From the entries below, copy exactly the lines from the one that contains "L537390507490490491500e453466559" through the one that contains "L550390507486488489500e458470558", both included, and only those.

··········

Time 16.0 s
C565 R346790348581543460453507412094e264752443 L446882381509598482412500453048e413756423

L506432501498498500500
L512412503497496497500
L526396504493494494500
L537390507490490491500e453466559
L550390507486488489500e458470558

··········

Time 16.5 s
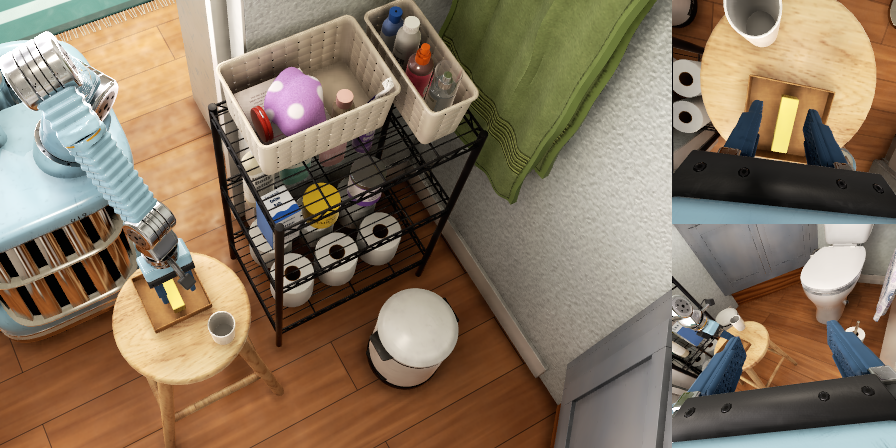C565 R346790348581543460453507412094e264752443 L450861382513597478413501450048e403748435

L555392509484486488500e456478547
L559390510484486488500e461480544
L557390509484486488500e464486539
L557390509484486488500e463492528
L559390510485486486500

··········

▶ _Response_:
L537390507490490491500e453466559
L550390507486488489500e458470558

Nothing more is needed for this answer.